To simplify the expression \( \frac{9 \frac{3}{5}}{9 \frac{1}{5}} \) using the quotient property, we first need to convert the mixed numbers into improper fractions.
- Convert \( 9 \frac{3}{5} \):
\[ 9 \frac{3}{5} = 9 + \frac{3}{5} = \frac{9 \cdot 5 + 3}{5} = \frac{45 + 3}{5} = \frac{48}{5} \]
- Convert \( 9 \frac{1}{5} \):
\[ 9 \frac{1}{5} = 9 + \frac{1}{5} = \frac{9 \cdot 5 + 1}{5} = \frac{45 + 1}{5} = \frac{46}{5} \]
Now, we can rewrite the original expression using these improper fractions:
\[ \frac{9 \frac{3}{5}}{9 \frac{1}{5}} = \frac{\frac{48}{5}}{\frac{46}{5}} \]
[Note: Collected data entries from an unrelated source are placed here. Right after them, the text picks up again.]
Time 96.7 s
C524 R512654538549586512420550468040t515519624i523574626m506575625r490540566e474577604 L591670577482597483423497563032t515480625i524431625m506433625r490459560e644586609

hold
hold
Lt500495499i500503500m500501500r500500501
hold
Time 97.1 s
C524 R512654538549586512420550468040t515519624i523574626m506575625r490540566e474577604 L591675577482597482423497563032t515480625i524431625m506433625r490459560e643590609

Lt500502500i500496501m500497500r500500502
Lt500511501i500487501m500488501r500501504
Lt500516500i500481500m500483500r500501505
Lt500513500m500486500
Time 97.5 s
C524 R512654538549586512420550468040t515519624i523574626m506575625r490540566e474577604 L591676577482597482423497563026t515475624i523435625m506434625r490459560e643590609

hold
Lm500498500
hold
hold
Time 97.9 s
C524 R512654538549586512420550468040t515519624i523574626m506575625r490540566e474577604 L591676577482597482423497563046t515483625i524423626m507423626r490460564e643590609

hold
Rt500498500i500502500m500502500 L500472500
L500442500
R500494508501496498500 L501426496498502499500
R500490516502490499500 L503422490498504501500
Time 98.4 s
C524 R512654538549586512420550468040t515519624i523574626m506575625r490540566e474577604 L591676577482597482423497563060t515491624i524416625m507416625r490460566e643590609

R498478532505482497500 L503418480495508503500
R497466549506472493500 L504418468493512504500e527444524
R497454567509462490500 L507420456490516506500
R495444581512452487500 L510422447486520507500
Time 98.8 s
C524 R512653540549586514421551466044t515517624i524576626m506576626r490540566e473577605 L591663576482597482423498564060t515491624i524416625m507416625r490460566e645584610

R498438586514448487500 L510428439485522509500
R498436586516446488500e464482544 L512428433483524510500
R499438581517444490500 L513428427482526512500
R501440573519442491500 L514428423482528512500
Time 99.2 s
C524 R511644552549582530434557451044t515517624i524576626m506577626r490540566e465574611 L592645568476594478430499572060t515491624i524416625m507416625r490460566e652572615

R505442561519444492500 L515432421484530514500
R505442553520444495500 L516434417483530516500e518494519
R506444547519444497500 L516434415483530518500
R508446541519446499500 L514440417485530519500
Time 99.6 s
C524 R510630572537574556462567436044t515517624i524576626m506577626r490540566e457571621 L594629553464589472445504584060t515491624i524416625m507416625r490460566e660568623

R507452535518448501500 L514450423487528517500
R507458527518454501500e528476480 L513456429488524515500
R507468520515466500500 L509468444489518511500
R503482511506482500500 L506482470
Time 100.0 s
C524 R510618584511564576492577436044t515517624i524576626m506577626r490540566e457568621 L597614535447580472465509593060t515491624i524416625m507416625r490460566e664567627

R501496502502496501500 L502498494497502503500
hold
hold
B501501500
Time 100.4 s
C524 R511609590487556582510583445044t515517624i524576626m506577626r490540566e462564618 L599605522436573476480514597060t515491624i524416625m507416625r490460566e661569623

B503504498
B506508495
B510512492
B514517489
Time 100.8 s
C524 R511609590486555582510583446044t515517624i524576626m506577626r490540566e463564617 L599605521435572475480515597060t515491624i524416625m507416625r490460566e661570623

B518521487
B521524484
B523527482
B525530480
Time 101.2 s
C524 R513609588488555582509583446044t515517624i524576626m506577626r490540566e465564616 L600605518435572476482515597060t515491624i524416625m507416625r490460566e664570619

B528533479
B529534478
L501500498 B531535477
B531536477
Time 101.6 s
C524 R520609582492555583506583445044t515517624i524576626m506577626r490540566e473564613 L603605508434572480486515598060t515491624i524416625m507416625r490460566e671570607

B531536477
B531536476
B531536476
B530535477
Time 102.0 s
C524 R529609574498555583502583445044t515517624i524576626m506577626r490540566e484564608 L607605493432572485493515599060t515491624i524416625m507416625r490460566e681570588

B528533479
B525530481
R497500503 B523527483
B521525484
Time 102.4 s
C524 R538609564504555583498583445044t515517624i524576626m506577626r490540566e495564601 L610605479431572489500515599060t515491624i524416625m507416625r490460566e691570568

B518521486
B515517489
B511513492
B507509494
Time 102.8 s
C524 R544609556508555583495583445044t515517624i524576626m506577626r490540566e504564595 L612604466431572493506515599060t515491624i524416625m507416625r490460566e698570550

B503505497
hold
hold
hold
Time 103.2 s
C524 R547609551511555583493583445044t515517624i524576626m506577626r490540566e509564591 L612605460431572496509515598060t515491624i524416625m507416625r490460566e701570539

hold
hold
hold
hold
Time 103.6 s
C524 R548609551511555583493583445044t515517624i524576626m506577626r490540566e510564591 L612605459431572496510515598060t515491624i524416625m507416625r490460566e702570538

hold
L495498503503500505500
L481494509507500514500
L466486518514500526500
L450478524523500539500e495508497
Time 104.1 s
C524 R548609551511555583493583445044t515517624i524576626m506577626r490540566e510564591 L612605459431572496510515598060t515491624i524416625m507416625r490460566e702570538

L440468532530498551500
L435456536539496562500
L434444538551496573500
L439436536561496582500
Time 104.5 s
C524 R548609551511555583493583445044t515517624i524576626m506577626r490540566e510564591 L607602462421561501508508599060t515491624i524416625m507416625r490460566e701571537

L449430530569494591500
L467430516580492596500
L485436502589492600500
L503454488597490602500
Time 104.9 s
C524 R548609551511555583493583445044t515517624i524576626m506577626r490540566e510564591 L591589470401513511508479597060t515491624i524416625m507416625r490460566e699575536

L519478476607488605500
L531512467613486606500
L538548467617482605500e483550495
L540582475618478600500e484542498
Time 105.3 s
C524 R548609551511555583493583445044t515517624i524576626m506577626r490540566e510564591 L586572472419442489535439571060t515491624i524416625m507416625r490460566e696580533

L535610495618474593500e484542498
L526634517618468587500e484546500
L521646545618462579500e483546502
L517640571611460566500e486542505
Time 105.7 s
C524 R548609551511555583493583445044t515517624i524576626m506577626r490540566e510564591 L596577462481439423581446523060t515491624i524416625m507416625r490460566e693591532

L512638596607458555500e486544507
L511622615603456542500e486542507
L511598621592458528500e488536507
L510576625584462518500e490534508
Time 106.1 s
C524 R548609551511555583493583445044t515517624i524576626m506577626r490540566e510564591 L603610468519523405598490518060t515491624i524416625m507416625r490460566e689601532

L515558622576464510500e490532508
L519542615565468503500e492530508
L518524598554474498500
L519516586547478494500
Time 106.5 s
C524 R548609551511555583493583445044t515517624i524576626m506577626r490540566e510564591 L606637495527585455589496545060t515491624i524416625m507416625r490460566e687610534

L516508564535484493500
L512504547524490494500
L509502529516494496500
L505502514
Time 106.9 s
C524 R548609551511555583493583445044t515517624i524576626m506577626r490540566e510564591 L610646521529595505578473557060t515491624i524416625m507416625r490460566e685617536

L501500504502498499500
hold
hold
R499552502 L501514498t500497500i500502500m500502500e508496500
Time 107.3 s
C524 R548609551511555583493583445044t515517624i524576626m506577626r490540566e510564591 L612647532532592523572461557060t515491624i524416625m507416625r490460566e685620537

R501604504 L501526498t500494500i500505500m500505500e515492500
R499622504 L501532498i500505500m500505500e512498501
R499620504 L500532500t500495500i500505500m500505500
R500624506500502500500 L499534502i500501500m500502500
- Use the property of division of fractions:
\[ \frac{\frac{48}{5}}{\frac{46}{5}} = \frac{48}{5} \times \frac{5}{46} = \frac{48 \cdot 5}{5 \cdot 46} \]
The \( 5 \) cancels out:
\[ = \frac{48}{46} \]
- Simplify \( \frac{48}{46} \):
\[ = \frac{24}{23} \]
So, the expression \( \frac{9 \frac{3}{5}}{9 \frac{1}{5}} \) simplifies to \( \frac{24}{23} \).
Final Answer
The simplified result of \( \frac{9 \frac{3}{5}}{9 \frac{1}{5}} \) is \( \frac{24}{23} \), and if you're asking for a specific exponent to be handled, please clarify the context for "9 □." However, based on the exponents of 9, this simplification does not directly involve exponents to define. If looking for a number in powers of 9, you could relate it by expressing if needed as \( 9^{(some exponent)} \), but generally, the fraction reduces to \( \frac{24}{23} \).